Laporan Serangan di Qeshm Dekat Selat Hormuz Mempertegang Hubungan Iran dan AS

Laporan mengenai serangan di sekitar Pulau Qeshm kembali meningkatkan kekhawatiran atas ketegangan antara Iran dan Amerika Serikat. Wilayah yang dilaporkan menjadi sasaran berada dekat Selat Hormuz, jalur pelayaran yang penting bagi perdagangan energi dunia.

Media Iran pada Kamis, 16 Juli 2026, menyebut serangan tersebut berasal dari Amerika Serikat dan terjadi di area sekitar Qeshm serta Bandar Abbas. Hingga saat ini, belum ada penjelasan resmi mengenai dampak serangan maupun jumlah korban.

Ketiadaan pernyataan dari pemerintah Amerika Serikat membuat rincian insiden itu belum dapat dipastikan secara independen. Namun, laporan dari sejumlah media Iran telah menarik perhatian pada situasi keamanan di pesisir selatan Iran.

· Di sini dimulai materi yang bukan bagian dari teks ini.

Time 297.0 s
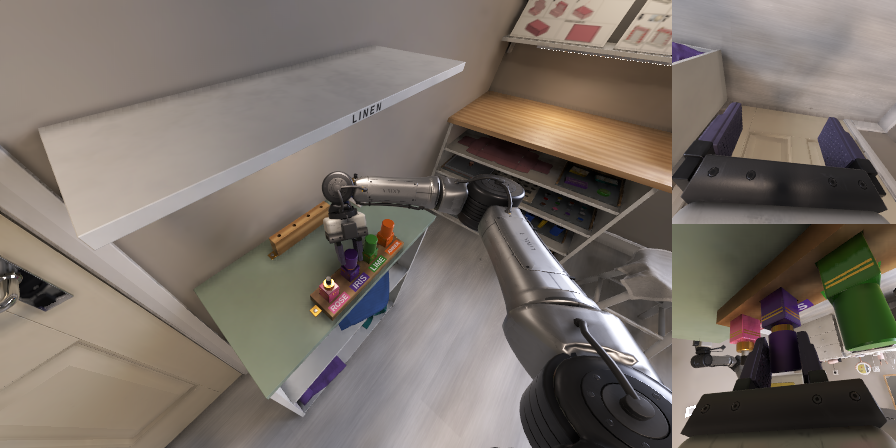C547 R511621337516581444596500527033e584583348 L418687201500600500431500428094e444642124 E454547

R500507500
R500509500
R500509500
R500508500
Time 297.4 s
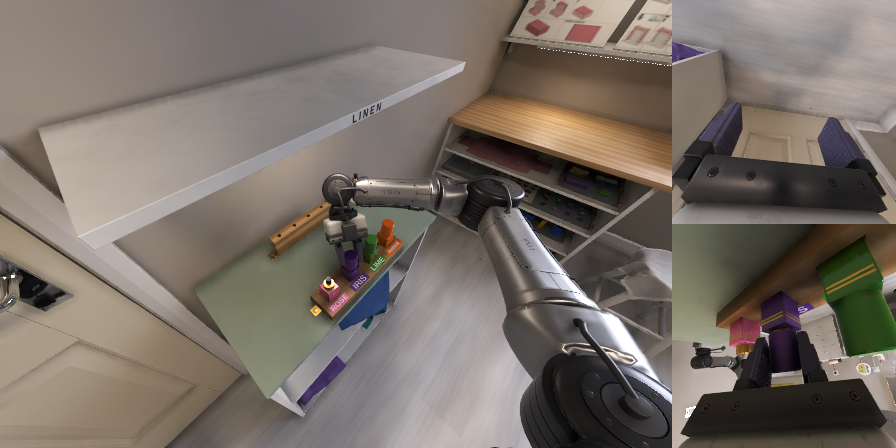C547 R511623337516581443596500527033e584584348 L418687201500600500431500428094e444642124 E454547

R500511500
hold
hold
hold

Laporan dari Qeshm hingga Bandar Abbas

Kantor berita Fars melaporkan adanya “serangan rudal Amerika di sekitar Qeshm” dengan mengutip otoritas setempat. Tasnim juga menyebut korespondennya melihat proyektil yang disebut berasal dari pihak Amerika Serikat di area dekat pulau tersebut.

Televisi pemerintah Iran melaporkan Bandar Abbas menjadi sasaran pada Kamis malam. Media pemerintah menggambarkan kejadian di kota pelabuhan itu sebagai “agresi musuh Amerika”.

LokasiJenis laporanPihak yang melaporkan
Pulau QeshmDisebut terkena serangan rudal atau proyektilFars dan Tasnim
Bandar AbbasDisebut menjadi sasaran pada Kamis malamTelevisi pemerintah Iran
YordaniaGarda Revolusi mengklaim serangan rudal balistik ke pangkalan udara ASGarda Revolusi Iran

Qeshm dan Bandar Abbas menjadi titik sensitif karena keduanya berada di kawasan yang berhadapan langsung dengan Selat Hormuz. Setiap peningkatan ketegangan di sekitar perairan itu berpotensi memperbesar perhatian internasional terhadap keamanan jalur pelayaran.

Balasan yang Diklaim Garda Revolusi

Sebelum munculnya laporan dari Qeshm, pemerintah Iran telah memperingatkan akan menyerang berbagai infrastruktur di kawasan. Peringatan itu dikaitkan dengan ancaman Presiden Amerika Serikat Donald Trump untuk menyerang pembangkit listrik dan jembatan di Iran.

Garda Revolusi Iran kemudian menyatakan telah meluncurkan rudal balistik ke pangkalan udara Amerika Serikat di Yordania. Serangan itu disebut sebagai balasan atas dugaan serangan Amerika Serikat di dekat sebuah rumah sakit kanker anak di Iran.

Kuwait dan Bahrain juga melaporkan adanya serangan udara di wilayah masing-masing. Rangkaian kabar tersebut memperlihatkan bahwa eskalasi tidak hanya menjadi perhatian di wilayah Iran, tetapi juga di sejumlah negara kawasan.

Kesepakatan Awal Belum Meredakan Situasi

Ketegangan terbaru terjadi sekitar satu bulan setelah Iran dan Amerika Serikat menandatangani kesepakatan awal untuk meredakan konflik. Konflik sebelumnya pecah pada akhir Februari 2026 setelah serangan besar-besaran Amerika Serikat bersama Israel terhadap Iran.

Upaya penurunan ketegangan belum menghasilkan situasi yang stabil karena kedua pihak kembali saling melancarkan serangan. Perkembangan di sekitar Selat Hormuz kini tetap menunggu penjelasan resmi dari pihak-pihak yang terlibat.